Genel bazı tavsiyeler;

  • Kesinlikle sigara içilmemeli,
  • Lenf sistemi yetersiz olan kişilerin şişen uzuvları tedavi yapılarak normal düzeye gelebilir. Normale geldikten sonra bakımına özen gösterilmemesi farklı problemlere yol açabilir,
  • Kompresyon giysileri geceleri de dahil olmak üzere bütün gün giyilmelidir. Etkilenen uzuv geceleri kendi kendine iniyorsa o zaman giyilmeyebilir. Ancak tedaviyi takip eden ilke altı ay kesinlikle giyilmesi gerekir.
  • Etkilenmiş olan uzvun her ay bir defa ölçtürülmesi gerekmektedir. Belirgin bir değişklik söz konusu ise, doktora bildirilmelidir. Çünkü yeni bir kompresyon giysisine veya yardıma gereksinim olabilir.
  • Kompresyon giysisi, üreticinin tavsiyelerine göre değiştirilmesi gerekir. Gevşeklik varsa veya kolaylıkla giyilebiliyorsa ya kolun şişliği inmiştir ya da giysi genişlemiştir.

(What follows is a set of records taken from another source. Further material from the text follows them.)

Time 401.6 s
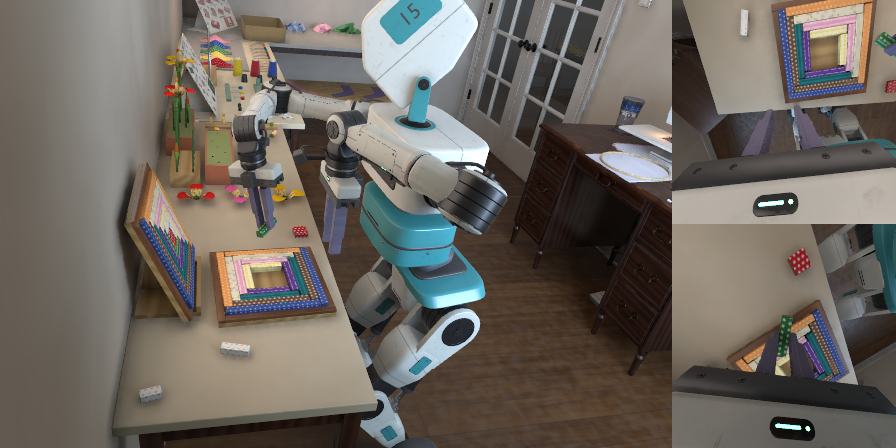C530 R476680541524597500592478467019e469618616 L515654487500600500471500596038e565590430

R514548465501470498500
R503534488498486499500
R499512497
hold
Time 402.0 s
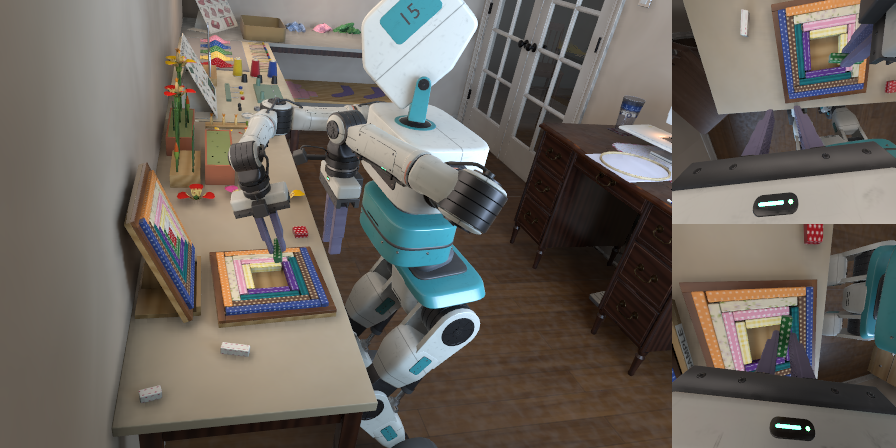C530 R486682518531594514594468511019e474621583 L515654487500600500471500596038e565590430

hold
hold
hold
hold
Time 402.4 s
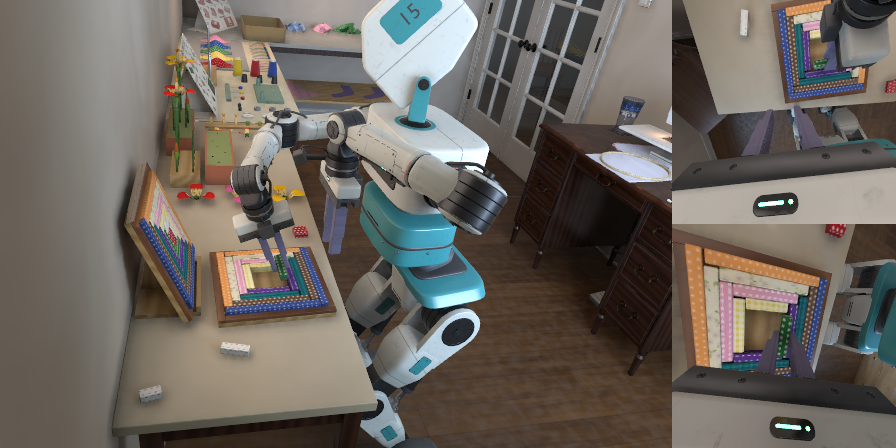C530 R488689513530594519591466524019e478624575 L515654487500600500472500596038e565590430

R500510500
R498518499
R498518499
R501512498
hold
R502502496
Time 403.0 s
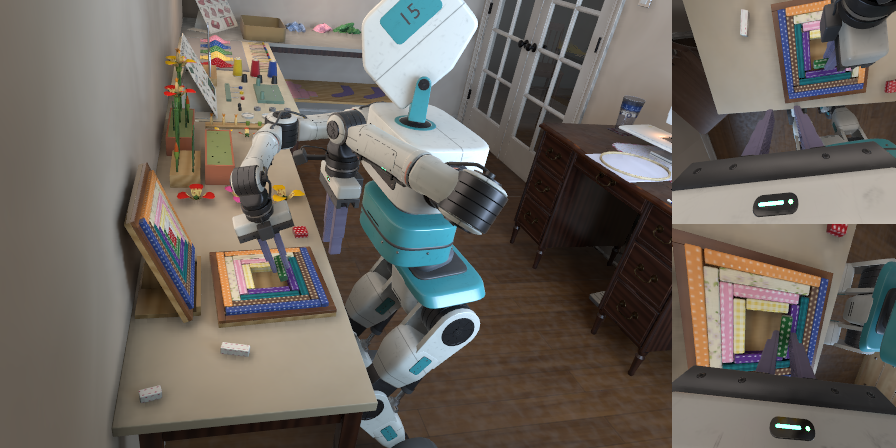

Bacakta ödem oluşmaması için yapılacaklar

Günlük hayatta;

  • Uzun müddet ayakta kalınmamalı,
  • Çıplak ayakla fazla dolaşılmamalı,
  • Ayağı sıkan ayakkabılar giyilmemeli,

Genel bakım;

  • Tıpkı kolda olduğu gibi tırnaklar kesilirken dikkatli olunmalı, istenmeyen tüyler alınacağı zaman tıraş makinesi kullanılmalı, alerjiyi tetikleyebilecek kozmetikler kullanılmalı ve ayak bakımına özen gösterilmelidir.
  • Ayak bileği pompalama egzersizleri yapılmalı,
  • Ayaklarda fabrikasyon üretim çoraplar kesinlikle kullanılmamalıdır.